Texas tantrum

A new bio-defense laboratory is headed to Kansas, and Texas isn’t being a graceful loser.

It’s hard to see a Texas lawsuit over the selection of a site for a new national bio-defense laboratory as anything but a case of sour grapes.

Manhattan, Kan., was selected in December as the site for the new National Bio- and Agro-Defense Facility, and Texas officials, who claim their San Antonio site was next in line for the lab, aren’t happy. So, on Thursday they filed a lawsuit in federal court claiming that Kansas gained an unfair advantage through its political connections and because of rule changes late in the selection process.

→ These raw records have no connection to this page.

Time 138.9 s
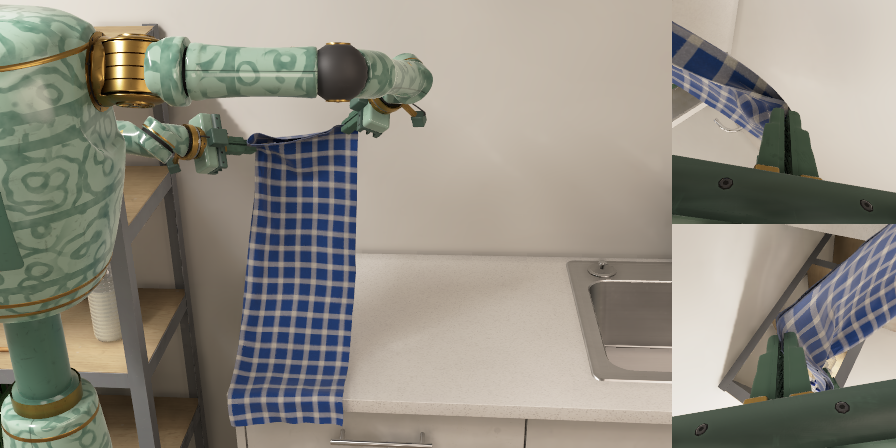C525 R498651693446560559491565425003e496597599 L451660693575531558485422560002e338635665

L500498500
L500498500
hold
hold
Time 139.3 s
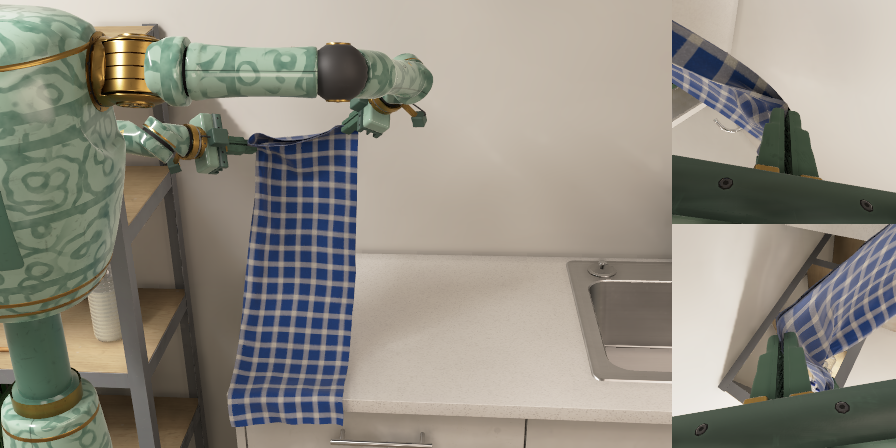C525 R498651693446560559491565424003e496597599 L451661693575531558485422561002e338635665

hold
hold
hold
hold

The remedy they seek is simple. The lawsuit asked the court to declare the selection of the Kansas site “illegal and therefore null and of no legal force and effect and direct the DHS to name the Texas Research Park as the site for the NBAF.”

This is typical Texas bravado. They aren’t asking the courts to order a new selection process; they just want the court to cancel the process and its result and make Texas the winner. Game over.

The lawsuit calls the selection of the Kansas site “arbitrary and capricious in that it resulted from improper and unfair political influence.” Kansas used “unfair political influence”? A former Texas governor named Bush was in the White House when this decision was made. How do you get more federal influence than that?

Their evidence of “irregularities” in the process seems to be that a Homeland Security official had a prior relationship with proponents of the Kansas site and that the frequency of tornadoes in Kansas would make building NBAF in Manhattan “grossly irresponsible, the equivalent of playing Russian roulette with Mother Nature,” said John Kerr, chairman of the Texas Biological and Agro-Defense Consortium.

Building their case on the possibility of severe weather may be a measure of their desperation. (Kansans will groan at the fact that the lawsuit even stooped to citing “The Wizard of Oz as evidence of the well-known tornado threat in Kansas.)

Severe weather can strike in any state. So can terrorists specifically targeting a bio-defense lab. The experts designing and building the lab have no doubt taken these risks into consideration. Maybe Kansas officials should argue that locating NBAF in San Antonio would increase the risk of a terrorist attack across the Mexico border just 150 miles to the west.

Texas officials also are complaining about a Homeland Security request in March 2008 for additional incentive offers. Other states were able to meet the end-of-the-month deadline for those offers — Kansas offered an additional $105 million — but Texas was able to offer only the promise to try to get $56 million approved when its Legislature reconvened in January.

There is no evidence that Kansas officials did anything unethical or against the rules. They just pursued the NBAF opportunity aggressively and won. That apparently is hard for Texas to swallow.

The Texas lawsuit also seeks an injunction that would block any progress on the NBAF project in Manhattan. It’s unfortunate that a questionable lawsuit may delay construction of a laboratory that will play a key role in protecting the nation and its food supply. Hopefully, the court will quickly dispatch this matter and let the project move forward.